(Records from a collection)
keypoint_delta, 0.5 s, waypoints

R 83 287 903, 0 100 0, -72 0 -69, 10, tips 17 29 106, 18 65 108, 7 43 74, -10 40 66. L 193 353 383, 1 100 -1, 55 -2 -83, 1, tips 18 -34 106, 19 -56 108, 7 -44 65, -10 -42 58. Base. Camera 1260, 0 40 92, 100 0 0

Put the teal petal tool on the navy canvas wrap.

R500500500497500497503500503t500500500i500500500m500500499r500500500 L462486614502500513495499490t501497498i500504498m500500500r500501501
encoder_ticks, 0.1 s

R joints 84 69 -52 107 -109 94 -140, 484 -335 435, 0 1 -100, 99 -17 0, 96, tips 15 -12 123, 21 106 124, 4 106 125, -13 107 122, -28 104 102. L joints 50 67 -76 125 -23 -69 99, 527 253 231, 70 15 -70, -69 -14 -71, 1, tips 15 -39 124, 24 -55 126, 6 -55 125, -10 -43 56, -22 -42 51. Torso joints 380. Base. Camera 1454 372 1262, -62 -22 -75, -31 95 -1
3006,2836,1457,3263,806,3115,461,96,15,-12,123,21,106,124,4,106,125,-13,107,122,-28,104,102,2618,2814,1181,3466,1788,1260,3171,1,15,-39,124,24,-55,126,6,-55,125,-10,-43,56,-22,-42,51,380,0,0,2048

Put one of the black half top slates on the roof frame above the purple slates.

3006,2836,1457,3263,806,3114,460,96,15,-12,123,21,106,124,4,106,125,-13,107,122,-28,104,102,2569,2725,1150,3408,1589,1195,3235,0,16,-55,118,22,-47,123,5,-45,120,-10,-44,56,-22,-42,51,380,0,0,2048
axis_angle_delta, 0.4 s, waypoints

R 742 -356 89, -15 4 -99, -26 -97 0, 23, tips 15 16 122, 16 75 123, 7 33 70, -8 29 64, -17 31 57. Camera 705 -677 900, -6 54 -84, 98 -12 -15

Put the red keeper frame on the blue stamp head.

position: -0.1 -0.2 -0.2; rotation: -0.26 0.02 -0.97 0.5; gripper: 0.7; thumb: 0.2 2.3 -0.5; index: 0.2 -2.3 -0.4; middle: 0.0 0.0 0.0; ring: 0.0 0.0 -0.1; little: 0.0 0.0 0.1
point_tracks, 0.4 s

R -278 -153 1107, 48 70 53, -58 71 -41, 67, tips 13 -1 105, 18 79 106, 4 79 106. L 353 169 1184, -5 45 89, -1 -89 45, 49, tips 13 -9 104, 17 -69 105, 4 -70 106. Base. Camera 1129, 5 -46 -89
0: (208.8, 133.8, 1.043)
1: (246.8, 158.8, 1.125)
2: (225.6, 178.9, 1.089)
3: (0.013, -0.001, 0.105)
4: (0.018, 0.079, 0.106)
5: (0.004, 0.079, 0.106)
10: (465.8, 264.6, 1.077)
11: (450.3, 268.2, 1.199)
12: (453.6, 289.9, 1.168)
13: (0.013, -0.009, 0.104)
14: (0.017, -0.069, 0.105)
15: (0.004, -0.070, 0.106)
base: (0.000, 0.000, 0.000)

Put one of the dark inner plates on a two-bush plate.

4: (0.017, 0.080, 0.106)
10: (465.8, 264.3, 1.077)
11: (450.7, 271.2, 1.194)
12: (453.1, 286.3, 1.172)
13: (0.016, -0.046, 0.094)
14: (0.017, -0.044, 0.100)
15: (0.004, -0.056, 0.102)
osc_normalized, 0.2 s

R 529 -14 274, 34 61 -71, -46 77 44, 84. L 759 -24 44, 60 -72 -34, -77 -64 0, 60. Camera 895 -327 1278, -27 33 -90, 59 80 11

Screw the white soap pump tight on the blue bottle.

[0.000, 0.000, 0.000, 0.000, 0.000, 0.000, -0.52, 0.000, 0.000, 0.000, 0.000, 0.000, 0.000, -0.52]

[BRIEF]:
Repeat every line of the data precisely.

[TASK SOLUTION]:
keypoint_delta, 0.5 s, waypoints

R 83 287 903, 0 100 0, -72 0 -69, 10, tips 17 29 106, 18 65 108, 7 43 74, -10 40 66. L 193 353 383, 1 100 -1, 55 -2 -83, 1, tips 18 -34 106, 19 -56 108, 7 -44 65, -10 -42 58. Base. Camera 1260, 0 40 92, 100 0 0

Put the teal petal tool on the navy canvas wrap.

R500500500497500497503500503t500500500i500500500m500500499r500500500 L462486614502500513495499490t501497498i500504498m500500500r500501501
encoder_ticks, 0.1 s

R joints 84 69 -52 107 -109 94 -140, 484 -335 435, 0 1 -100, 99 -17 0, 96, tips 15 -12 123, 21 106 124, 4 106 125, -13 107 122, -28 104 102. L joints 50 67 -76 125 -23 -69 99, 527 253 231, 70 15 -70, -69 -14 -71, 1, tips 15 -39 124, 24 -55 126, 6 -55 125, -10 -43 56, -22 -42 51. Torso joints 380. Base. Camera 1454 372 1262, -62 -22 -75, -31 95 -1
3006,2836,1457,3263,806,3115,461,96,15,-12,123,21,106,124,4,106,125,-13,107,122,-28,104,102,2618,2814,1181,3466,1788,1260,3171,1,15,-39,124,24,-55,126,6,-55,125,-10,-43,56,-22,-42,51,380,0,0,2048

Put one of the black half top slates on the roof frame above the purple slates.

3006,2836,1457,3263,806,3114,460,96,15,-12,123,21,106,124,4,106,125,-13,107,122,-28,104,102,2569,2725,1150,3408,1589,1195,3235,0,16,-55,118,22,-47,123,5,-45,120,-10,-44,56,-22,-42,51,380,0,0,2048
axis_angle_delta, 0.4 s, waypoints

R 742 -356 89, -15 4 -99, -26 -97 0, 23, tips 15 16 122, 16 75 123, 7 33 70, -8 29 64, -17 31 57. Camera 705 -677 900, -6 54 -84, 98 -12 -15

Put the red keeper frame on the blue stamp head.

position: -0.1 -0.2 -0.2; rotation: -0.26 0.02 -0.97 0.5; gripper: 0.7; thumb: 0.2 2.3 -0.5; index: 0.2 -2.3 -0.4; middle: 0.0 0.0 0.0; ring: 0.0 0.0 -0.1; little: 0.0 0.0 0.1
point_tracks, 0.4 s

R -278 -153 1107, 48 70 53, -58 71 -41, 67, tips 13 -1 105, 18 79 106, 4 79 106. L 353 169 1184, -5 45 89, -1 -89 45, 49, tips 13 -9 104, 17 -69 105, 4 -70 106. Base. Camera 1129, 5 -46 -89
0: (208.8, 133.8, 1.043)
1: (246.8, 158.8, 1.125)
2: (225.6, 178.9, 1.089)
3: (0.013, -0.001, 0.105)
4: (0.018, 0.079, 0.106)
5: (0.004, 0.079, 0.106)
10: (465.8, 264.6, 1.077)
11: (450.3, 268.2, 1.199)
12: (453.6, 289.9, 1.168)
13: (0.013, -0.009, 0.104)
14: (0.017, -0.069, 0.105)
15: (0.004, -0.070, 0.106)
base: (0.000, 0.000, 0.000)

Put one of the dark inner plates on a two-bush plate.

4: (0.017, 0.080, 0.106)
10: (465.8, 264.3, 1.077)
11: (450.7, 271.2, 1.194)
12: (453.1, 286.3, 1.172)
13: (0.016, -0.046, 0.094)
14: (0.017, -0.044, 0.100)
15: (0.004, -0.056, 0.102)
osc_normalized, 0.2 s

R 529 -14 274, 34 61 -71, -46 77 44, 84. L 759 -24 44, 60 -72 -34, -77 -64 0, 60. Camera 895 -327 1278, -27 33 -90, 59 80 11

Screw the white soap pump tight on the blue bottle.

[0.000, 0.000, 0.000, 0.000, 0.000, 0.000, -0.52, 0.000, 0.000, 0.000, 0.000, 0.000, 0.000, -0.52]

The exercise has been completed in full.